Despite plea from Kasich, Portman may back Obamacare overhaul plan

Despite a plea from Ohio Gov. John Kasich, Sen. Rob Portman may support a Republican measure that dramatically revises Obamacare by allowing states to design their own health-care programs, although he acknowledged he has yet to make a firm decision.

Just hours after Kasich and nine other governors urged the Senate to reject the measure co-sponsored by Republican Sens. Lindsay Graham of South Carolina and Bill Cassidy of Louisiana, Portman said he is “supportive of the idea of getting the flexibility back to the states.”

But in a conference call with Ohio reporters, Portman, R-Ohio, said was “reviewing the bill because I want to make sure the numbers work for Ohio.”

If Portman votes for the Graham bill, it would amount to a rebuke of his home state Republican governor. And he could also provide one of the key votes Republicans need for passage.

Because President Donald Trump has said he would sign the bill, Vice President Mike Pence could cast a tie-breaking vote in the Senate. The Republicans control the Senate by a 52-48 margin.

Kasich and the nine other governors Tuesday pleaded with Senate Republicans to drop the Graham bill and rally behind a bipartisan approach being developed by Republican Sen. Lamar Alexander and Democratic Sen. Patty Murray of Washington.

That measure, which could be unveiled next week, would be designed to stabilize the federally subsidized individual insurance markets created by the 2010 health law known as Obamacare.

“Improvements to our health insurance markets should control costs, stabilize the market, and positively impact coverage and care of millions of Americans, including many who are dealing with mental illness, chronic health problems, and drug addiction,” Kasich and the governors wrote.

Kasich worries that the plan pushed by Graham would ultimately take money from the Medicaid program, which the Ohio governor has relied upon to provide health coverage to more than 700,000 low-income people in the state. Medicaid is a joint federal and state program which provides health coverage to low-income Americans.

Graham and Cassidy are offering Republicans on Capitol Hill one last chance to scrap Obamacare.

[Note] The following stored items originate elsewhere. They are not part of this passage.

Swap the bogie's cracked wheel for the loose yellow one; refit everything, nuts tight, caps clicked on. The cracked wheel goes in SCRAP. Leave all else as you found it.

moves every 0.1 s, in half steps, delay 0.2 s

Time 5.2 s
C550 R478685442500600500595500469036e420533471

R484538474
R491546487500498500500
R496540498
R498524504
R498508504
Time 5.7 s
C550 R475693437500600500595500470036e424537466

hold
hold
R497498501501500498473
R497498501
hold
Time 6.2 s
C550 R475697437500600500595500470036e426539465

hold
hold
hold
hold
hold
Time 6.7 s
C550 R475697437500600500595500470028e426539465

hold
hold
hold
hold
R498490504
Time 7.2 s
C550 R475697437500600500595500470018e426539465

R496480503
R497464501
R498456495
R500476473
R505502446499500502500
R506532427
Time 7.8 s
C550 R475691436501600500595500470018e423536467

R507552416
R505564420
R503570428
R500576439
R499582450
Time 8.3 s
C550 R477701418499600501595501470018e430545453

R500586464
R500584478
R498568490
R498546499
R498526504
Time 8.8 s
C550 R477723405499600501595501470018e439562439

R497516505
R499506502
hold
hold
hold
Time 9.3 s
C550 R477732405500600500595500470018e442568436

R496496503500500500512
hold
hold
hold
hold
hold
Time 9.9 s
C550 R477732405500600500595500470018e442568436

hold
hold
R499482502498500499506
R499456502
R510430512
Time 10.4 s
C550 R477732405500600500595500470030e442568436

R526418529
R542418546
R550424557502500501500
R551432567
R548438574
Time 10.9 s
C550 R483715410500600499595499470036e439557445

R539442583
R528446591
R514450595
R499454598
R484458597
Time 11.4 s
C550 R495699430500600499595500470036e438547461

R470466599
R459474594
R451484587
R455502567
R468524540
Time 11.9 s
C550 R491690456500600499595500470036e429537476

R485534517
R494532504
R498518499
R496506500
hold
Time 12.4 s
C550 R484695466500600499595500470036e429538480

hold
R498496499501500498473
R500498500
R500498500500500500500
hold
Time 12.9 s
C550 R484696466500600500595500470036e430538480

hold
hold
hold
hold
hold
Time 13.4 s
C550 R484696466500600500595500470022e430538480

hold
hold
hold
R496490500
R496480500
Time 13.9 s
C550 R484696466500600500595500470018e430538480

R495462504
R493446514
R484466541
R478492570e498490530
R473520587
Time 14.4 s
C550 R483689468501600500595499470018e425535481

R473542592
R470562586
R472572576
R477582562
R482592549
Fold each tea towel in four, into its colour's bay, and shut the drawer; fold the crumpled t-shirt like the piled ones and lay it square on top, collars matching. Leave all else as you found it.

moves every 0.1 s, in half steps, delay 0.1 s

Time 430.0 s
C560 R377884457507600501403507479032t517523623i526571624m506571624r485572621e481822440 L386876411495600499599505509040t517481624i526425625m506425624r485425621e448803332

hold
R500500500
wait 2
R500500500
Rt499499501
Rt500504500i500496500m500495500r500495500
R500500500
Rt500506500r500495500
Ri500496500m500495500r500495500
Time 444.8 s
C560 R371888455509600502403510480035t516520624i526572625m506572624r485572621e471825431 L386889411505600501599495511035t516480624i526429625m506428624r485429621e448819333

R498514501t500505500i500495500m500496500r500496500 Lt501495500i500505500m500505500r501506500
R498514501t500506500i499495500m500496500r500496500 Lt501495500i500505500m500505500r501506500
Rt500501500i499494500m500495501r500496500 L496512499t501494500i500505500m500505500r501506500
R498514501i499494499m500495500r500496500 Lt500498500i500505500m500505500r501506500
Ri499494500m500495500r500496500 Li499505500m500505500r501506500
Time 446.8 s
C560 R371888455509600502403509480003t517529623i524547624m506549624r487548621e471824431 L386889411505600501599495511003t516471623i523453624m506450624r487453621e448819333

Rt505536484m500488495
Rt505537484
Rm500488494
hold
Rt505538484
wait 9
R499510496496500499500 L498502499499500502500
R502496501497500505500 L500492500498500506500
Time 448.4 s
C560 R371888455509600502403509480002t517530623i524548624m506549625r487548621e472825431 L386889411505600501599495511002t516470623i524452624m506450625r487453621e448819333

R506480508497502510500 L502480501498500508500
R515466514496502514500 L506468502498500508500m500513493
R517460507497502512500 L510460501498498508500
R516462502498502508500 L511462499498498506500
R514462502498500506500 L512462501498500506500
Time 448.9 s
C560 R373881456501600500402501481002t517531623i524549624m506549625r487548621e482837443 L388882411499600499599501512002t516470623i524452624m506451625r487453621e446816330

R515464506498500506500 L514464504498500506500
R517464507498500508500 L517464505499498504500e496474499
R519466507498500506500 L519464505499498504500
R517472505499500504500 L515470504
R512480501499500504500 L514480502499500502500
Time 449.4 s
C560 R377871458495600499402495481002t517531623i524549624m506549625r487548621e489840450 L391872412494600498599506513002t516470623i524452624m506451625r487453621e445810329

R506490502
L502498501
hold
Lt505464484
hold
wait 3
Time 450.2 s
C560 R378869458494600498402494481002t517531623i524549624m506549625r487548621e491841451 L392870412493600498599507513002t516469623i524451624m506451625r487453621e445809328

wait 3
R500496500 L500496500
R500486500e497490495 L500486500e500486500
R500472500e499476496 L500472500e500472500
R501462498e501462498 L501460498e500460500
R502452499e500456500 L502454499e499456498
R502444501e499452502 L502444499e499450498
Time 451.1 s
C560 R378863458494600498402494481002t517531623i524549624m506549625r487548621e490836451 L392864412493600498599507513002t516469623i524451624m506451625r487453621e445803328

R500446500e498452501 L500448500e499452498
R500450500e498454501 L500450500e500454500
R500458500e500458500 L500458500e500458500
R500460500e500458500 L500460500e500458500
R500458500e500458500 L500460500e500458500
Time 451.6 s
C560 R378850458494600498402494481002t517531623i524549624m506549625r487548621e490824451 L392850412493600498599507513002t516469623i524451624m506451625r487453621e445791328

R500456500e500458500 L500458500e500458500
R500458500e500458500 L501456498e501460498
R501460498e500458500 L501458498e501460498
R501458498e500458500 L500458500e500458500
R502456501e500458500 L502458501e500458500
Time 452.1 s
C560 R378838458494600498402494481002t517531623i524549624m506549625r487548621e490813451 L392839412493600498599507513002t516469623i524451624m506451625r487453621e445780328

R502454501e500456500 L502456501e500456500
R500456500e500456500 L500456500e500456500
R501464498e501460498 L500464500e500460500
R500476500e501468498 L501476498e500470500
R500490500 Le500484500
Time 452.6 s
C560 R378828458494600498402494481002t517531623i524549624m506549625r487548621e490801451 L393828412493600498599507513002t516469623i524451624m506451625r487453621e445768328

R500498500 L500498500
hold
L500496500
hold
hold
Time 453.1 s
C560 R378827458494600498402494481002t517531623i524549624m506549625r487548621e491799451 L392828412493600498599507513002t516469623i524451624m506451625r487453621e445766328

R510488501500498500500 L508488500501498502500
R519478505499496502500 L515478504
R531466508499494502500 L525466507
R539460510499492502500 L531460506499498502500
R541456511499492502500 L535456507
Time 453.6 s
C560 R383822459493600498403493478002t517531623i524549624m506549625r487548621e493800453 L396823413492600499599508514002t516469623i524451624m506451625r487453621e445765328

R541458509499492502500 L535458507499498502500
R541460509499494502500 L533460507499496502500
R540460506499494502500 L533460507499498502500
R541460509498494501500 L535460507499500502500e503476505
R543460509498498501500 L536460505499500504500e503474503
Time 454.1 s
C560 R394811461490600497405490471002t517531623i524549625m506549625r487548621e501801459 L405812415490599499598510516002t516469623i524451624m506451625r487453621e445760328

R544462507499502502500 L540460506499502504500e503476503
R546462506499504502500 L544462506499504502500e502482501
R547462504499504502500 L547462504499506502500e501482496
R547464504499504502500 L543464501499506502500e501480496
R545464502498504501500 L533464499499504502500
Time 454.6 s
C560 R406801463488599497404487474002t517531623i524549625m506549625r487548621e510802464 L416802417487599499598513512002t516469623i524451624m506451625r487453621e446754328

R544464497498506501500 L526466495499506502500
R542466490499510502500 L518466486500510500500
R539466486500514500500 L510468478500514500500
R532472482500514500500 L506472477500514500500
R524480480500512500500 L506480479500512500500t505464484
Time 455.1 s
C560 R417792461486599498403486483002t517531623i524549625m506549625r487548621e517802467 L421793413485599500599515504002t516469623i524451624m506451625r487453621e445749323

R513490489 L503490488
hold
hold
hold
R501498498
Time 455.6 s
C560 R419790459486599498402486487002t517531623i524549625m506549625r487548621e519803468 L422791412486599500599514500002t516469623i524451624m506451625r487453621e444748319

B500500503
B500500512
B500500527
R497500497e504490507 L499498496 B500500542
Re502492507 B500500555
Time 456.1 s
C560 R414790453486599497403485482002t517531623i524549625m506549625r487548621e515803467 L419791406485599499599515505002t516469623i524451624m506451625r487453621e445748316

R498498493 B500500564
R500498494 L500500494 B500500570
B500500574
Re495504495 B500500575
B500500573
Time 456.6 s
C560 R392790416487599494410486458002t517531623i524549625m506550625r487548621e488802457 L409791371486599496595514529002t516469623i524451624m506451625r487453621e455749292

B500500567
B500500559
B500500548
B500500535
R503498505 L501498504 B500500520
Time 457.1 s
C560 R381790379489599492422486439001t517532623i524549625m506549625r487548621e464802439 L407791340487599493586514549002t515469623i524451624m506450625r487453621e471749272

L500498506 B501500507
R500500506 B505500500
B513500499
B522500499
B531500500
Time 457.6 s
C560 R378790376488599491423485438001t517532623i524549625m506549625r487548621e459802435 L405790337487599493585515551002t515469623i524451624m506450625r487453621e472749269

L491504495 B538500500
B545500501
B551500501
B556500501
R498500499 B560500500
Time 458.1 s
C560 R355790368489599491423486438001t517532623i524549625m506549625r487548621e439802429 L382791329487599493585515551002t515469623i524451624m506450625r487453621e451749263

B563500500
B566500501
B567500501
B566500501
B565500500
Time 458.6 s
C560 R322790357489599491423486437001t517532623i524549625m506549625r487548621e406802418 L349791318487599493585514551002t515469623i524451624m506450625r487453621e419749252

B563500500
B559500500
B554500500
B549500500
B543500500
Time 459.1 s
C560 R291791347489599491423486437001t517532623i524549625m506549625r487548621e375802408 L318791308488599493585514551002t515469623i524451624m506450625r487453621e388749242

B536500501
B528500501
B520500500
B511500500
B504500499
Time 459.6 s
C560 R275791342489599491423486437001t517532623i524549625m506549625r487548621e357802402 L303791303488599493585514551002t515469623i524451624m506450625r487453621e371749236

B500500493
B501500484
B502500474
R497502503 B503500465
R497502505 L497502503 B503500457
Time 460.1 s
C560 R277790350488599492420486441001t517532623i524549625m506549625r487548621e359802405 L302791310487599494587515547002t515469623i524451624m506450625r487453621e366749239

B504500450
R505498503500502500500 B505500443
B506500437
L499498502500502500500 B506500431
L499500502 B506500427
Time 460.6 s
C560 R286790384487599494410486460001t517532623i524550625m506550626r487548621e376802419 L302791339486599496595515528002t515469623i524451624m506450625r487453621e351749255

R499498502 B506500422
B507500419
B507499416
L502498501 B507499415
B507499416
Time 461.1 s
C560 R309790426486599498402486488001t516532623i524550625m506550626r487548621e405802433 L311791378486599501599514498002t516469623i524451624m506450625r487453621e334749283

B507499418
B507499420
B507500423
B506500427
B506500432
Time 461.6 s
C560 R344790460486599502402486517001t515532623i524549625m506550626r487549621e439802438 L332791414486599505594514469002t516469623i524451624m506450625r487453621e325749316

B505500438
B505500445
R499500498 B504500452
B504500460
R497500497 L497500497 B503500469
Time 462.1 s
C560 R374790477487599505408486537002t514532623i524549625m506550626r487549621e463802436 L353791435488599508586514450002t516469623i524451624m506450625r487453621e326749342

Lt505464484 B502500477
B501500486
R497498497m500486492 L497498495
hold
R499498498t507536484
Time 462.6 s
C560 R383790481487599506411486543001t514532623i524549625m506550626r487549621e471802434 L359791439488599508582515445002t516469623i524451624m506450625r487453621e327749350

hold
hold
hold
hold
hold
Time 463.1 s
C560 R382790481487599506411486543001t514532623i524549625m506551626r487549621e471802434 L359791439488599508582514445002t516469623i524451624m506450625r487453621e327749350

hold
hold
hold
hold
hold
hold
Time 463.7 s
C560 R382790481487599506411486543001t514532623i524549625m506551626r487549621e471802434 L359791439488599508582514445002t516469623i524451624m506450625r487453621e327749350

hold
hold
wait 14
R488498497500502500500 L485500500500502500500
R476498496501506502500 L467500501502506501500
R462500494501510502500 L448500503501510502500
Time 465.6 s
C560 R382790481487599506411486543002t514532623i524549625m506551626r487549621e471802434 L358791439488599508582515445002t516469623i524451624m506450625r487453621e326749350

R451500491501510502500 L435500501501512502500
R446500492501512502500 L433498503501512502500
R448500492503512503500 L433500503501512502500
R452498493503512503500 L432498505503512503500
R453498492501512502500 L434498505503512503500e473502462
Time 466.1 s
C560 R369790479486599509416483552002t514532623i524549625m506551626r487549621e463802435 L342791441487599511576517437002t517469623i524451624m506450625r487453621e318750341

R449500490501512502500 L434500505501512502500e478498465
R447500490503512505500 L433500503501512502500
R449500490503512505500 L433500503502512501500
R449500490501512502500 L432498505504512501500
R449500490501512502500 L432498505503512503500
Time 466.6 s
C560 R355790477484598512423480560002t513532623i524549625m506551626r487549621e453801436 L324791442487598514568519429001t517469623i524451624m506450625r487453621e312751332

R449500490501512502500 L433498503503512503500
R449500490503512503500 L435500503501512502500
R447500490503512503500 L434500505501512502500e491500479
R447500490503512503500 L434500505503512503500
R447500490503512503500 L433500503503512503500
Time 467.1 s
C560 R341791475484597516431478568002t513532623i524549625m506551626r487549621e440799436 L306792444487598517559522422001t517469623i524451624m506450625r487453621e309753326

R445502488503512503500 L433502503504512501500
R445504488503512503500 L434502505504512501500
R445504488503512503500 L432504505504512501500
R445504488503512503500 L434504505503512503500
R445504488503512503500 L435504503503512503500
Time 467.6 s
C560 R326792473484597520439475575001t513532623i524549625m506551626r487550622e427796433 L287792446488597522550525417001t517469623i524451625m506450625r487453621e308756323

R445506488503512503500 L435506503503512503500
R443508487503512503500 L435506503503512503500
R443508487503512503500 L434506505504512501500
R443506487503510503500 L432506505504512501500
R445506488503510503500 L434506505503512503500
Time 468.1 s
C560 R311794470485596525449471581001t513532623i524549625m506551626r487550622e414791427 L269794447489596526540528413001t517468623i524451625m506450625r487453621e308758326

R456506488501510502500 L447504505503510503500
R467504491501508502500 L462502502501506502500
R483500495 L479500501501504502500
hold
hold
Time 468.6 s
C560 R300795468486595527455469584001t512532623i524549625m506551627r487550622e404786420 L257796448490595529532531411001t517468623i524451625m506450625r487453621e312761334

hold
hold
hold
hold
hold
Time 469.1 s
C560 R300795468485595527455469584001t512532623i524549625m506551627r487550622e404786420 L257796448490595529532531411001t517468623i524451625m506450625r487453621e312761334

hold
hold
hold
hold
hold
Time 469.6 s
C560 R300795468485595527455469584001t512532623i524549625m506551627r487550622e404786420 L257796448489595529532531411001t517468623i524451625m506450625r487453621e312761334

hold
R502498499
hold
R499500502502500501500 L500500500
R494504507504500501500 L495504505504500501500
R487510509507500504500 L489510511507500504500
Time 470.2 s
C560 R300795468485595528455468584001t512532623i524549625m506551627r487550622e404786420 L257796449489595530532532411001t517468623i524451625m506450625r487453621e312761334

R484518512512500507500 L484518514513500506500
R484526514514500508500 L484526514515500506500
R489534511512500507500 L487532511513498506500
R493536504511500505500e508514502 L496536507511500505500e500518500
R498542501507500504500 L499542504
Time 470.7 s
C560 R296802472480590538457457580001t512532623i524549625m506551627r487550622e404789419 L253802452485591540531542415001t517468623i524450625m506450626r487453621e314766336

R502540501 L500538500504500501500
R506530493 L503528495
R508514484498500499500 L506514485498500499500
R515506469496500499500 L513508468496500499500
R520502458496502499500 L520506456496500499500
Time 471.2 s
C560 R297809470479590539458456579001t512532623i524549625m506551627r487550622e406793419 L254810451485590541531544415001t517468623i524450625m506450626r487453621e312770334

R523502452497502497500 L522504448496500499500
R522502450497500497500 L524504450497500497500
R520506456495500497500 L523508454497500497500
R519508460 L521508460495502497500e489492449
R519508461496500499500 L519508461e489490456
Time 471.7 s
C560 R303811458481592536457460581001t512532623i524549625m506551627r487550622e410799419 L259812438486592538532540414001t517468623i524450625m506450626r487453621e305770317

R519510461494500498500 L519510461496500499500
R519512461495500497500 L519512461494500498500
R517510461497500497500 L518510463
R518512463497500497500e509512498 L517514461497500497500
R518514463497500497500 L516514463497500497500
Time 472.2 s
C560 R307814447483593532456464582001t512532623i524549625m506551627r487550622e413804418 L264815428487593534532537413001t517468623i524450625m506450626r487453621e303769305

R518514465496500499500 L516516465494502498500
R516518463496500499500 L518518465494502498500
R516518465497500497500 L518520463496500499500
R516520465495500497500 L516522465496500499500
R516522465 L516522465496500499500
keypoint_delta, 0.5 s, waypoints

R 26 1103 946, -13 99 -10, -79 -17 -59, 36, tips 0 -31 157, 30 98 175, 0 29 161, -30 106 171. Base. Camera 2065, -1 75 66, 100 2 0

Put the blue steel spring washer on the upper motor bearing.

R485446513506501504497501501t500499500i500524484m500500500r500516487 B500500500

After years of vowing to repeal the law, the GOP effort collapsed this summer when Republicans could not rally around an alternative.

The Graham bill, in essence, would tell the states they could stay in Obamacare or take billions of federal dollars to design their own programs.

In particular, the bill would repeal the law’s requirements that individuals buy federally subsidized insurance policies set up through the states and the federal government.

The measure also ends the expansion of Medicaid which allowed Kasich and governors from 30 other states from offering health care to families of four earning as much as $34,000 a year.

Instead, the federal government would supply states with per-capita grants, which might not be enough to pay for the expanded programs.

In a floor speech, Senate Minority Leader Chuck Schumer assailed the Graham bill, charging it “would cause millions to lose coverage.”

Schumer said the Graham bill would “radically restructure and deeply cut Medicaid, ending the program as we know it. The dream of the hard right — get rid of Medicaid —could happen, even though that’s a program that affects the poor and so many in the middle class.”